Quel Paradiso di Ravenna
Che Ravenna sia un angolo di paradiso è indiscutibile: parliamo di una città di rara bellezza, che racchiude ben otto monumenti Patrimonio dell’Umanità ed è tempestata di maestosi mosaici d’epoca paleocristiana e bizantina. Pura estasi, insomma, per gli occhi di chi ama la storia e la cultura, nonché quegli angoli che sembrano racchiudere in sé la vera essenza dell’Italia.
Ma è Paradiso anche in senso altro: fu infatti proprio nella città emiliana che Dante decise di ultimare la sua più grande opera, la Divina Commedia.
La scelta fu favorita dall’allora padrone della città, Guido Novello da Polenta, che, offrendogli la carica di ambasciatore a Venezia, presso il doge Giovanni Soranzo, gli diede la possibilità di coltivare i suoi studi e terminare la stesura della celebre trilogia presso l’antica capitale bizantina: occasione allettante dopo il lungo peregrinare lontano da Firenze.

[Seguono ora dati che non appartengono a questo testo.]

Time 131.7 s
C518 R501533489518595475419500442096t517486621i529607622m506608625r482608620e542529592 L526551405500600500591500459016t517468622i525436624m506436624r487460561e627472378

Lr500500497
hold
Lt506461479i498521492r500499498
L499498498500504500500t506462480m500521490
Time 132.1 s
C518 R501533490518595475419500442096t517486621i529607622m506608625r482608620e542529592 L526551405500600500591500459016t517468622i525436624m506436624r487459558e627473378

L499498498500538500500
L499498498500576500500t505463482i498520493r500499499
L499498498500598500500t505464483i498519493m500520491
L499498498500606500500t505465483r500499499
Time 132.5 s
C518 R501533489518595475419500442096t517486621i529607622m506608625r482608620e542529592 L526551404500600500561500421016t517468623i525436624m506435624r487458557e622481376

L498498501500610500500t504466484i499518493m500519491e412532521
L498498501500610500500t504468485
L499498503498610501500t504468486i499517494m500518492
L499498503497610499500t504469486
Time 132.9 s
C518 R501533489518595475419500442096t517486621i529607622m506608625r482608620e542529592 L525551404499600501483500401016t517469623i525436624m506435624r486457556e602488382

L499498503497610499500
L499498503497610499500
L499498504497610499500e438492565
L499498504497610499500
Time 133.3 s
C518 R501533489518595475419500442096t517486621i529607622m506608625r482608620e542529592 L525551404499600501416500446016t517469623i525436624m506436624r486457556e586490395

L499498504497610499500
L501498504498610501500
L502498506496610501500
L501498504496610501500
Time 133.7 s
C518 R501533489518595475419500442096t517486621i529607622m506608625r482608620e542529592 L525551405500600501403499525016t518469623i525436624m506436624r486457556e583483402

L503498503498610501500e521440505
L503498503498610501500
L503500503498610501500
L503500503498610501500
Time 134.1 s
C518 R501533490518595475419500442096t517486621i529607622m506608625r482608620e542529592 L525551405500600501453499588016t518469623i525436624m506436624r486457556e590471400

Si presume che il poeta sia stato a Ravenna già prima, nel 1303 e nel 1310, quando ebbe attraversato la pineta di Classe, da cui trasse probabilmente ispirazione per la “selva oscura” con cui si apre l’Inferno e che è citata più esplicitamente nel Purgatorio XXVIII, vv. 16-21:
ma con piena letizia l’ore prime,
cantando, ricevieno intra le foglie,
che tenevan bordone a le sue rime,
tal qual di ramo in ramo si raccoglie
per la pineta in su ‘l lito di Chiassi,
quand’Eolo scilocco fuor discioglie.
Tra reperti concreti e voci di popolo
Ma ci sono altri luoghi a cui Dante è legato. Uno fra questi è la Basilica di San Francesco, chiamata “chiesa di Dante” perché il poeta vi si recava a meditare. Ciò che più incuriosisce del legame tra lo scrittore e la basilica sono alcune voci che circolano tra le bocche dei ravennati: si dice che il manoscritto originale, che contiene gli ultimi versi del Paradiso, sia stato murato nella struttura. Considerando che non siamo in possesso di alcun autografo dell’autore, recuperare quelle pergamene significherebbe realizzare il sogno di tanti filologi e letterati.
Originariamente collegato alla chiesa di San Francesco era il Quadrarco di Braccioforte, l’oratorio nel cui giardino si trova un rudere dell’antico muro in cui vennero nascoste le ossa di Dante.
Lì vicino, si trova invece l’attuale tomba, che segue i canoni neoclassici settecenteschi e fu progettata dall’architetto Camillo Morigia.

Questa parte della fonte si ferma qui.